In the past year, companies like Coca-Cola Co., Reuters and Wells Fargo & Co. have generated headlines for opening and closing campaigns, bureaus and offices in this popular virtual world.
When PPH hired Orlando Portale as its chief technology and innovation officer in May, he arrived armed with plans to put the hospital system, which serves North County, into the middle of Second Life.
Within six months, PPH had brokered a deal with IT networking giant Cisco Systems Inc. to launch Palomar Medical Center West, a virtual form of facility located on a 900-square-meter island.
The hospital plans were taken directly from blueprints supplied by CO Architects, the Los Angeles-based firm that designed Palomar West.
It’s the first time a hospital has participated in Second Life, an achievement that Portale believes will put PPH in the top 2 percent of hospitals nationwide.
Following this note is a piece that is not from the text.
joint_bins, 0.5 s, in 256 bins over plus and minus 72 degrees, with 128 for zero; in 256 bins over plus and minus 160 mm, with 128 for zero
Hospital visitors — or rather their avatars, who serve as virtual personas in Second Life — can tour the site, try out patient beds and test technology that industry professionals believe will be created in the future.
“It’s very innovative, very groundbreaking,” Portale said. “I have a vision where health care is going.”
For example, the operating room offers a glassed-off “cockpit” where surgeons sit and guide robotic arms through surgeries.
Second Life and Business
Linden Research Inc., a San Francisco-based private company, launched Second Life in June 2003.
More than 12 million users have registered as residents, including 1 million who logged on last month.
Though free, basic membership limits a resident to most of what makes Second Life so appealing. However, the purchase of apparel, cars, homes and even hairstyles comes at a price, which must be paid for in Linden dollars.